Columbine

“The final portrait is often furthest from the truth.”

On April 20th, 1999, two students of Columbine High arrived at their school for the last time. They were about to begin what would be known as the deadliest schooting in an American high school, killing one teacher and twelve students. What is less known is that Columbine has originally been planned as a bombing; the pair has left two petrol bombs in the school cafeteria, and positioned themselves outside the entrances so they could shoot possible survivors: it is probable that had the bombs exploded all of the approximately 488 students in the cafeteria would have been killed. Eric Harris and Dylan Klebold, the shooters, would have carried out undoubtedly the deadliest and largest murder at a high school in any country. Because their bombs failed to explode - they were badly made - the pair armed themselves up with shotguns, rifles and semi-automatic weapons, and entered the school, where they killed twelve students and one teacher, wounding many others, before taking their own lives.

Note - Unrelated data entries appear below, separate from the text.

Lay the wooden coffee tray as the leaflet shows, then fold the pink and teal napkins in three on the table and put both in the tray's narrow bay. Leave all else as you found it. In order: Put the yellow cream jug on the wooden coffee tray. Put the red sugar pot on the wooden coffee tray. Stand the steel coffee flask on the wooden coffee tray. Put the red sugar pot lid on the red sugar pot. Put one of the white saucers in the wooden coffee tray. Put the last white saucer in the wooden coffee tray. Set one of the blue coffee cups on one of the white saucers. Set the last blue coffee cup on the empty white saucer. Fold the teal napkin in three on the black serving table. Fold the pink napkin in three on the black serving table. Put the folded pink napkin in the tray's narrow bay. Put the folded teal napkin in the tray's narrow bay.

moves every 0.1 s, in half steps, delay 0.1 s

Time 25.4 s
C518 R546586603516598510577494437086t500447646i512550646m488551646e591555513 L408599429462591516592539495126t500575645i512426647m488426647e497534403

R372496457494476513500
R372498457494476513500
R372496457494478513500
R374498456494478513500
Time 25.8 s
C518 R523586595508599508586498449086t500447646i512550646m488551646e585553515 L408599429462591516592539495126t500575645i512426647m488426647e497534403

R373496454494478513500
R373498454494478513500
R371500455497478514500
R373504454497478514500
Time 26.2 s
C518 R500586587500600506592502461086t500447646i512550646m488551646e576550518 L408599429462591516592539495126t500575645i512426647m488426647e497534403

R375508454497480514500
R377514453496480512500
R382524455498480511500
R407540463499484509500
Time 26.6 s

What sets Columbine apart from all of the investigative reporting done during the aftermath of perhaps the most notorious school shooting in US history is Dave Cullen's skillful ability to cut through the mythology and hysteria surrounding the entire event. Many of the myths that were accepted as "fact" - that Eric Harris and Dylan Klebold were bullied loners who sought revenge against the jocks and the elites of Columbine - are irrevocably shattered. Utilizing countless pages and hours of testimony from survivors and others directly involved in the school shooting, including the infamous "Basement Tapes" recorded by Harris and Klebold just days before their rampage, Cullen paints in vivid detail the story of how an idyllic suburb suddenly became a buzzword for everything that was bad about everything; high school, parents, gun control, religion, etc.

Cullen smartly deflects the blame cast on Harris and Klebold's parents. If anything, the journals those two kept demonstrate teenagers have a tremendous capacity to mask their true feelings in the face of authority. In Eric Harris' case, he masked a case of classic textbook psychopathy; no amount of intervention or psychological evaluation could have revealed both his lack of empathy towards others and his massive superiority complex, both which led him to eventually conclude that he was indeed like a God, ready to enact his wrath on a world he deemed too stupid and lazy to live. Klebold, on the other hand, was, on the surface, just melancholy, but hid suicidal thoughts and tendencies, and saw his own death as the only way of truly achieving any peace and tranquility in his life. Apart, the deadly rampage at Columbine may never have taken place; together, with Harris' cold-blooded planning and Klebold's eagerness, Columbine became all but inevitable.

Regardless of all the details, Dave Cullen, on every page, painted a masterful image of the human tragedy that was Columbine. We became riveted with what Eric Harris and Dylan Klebold unleashed upon Columbine on April 20, 1999; Cullen reminds us that it's the "who" and the "why" of this event that gave it the gravity it deserved.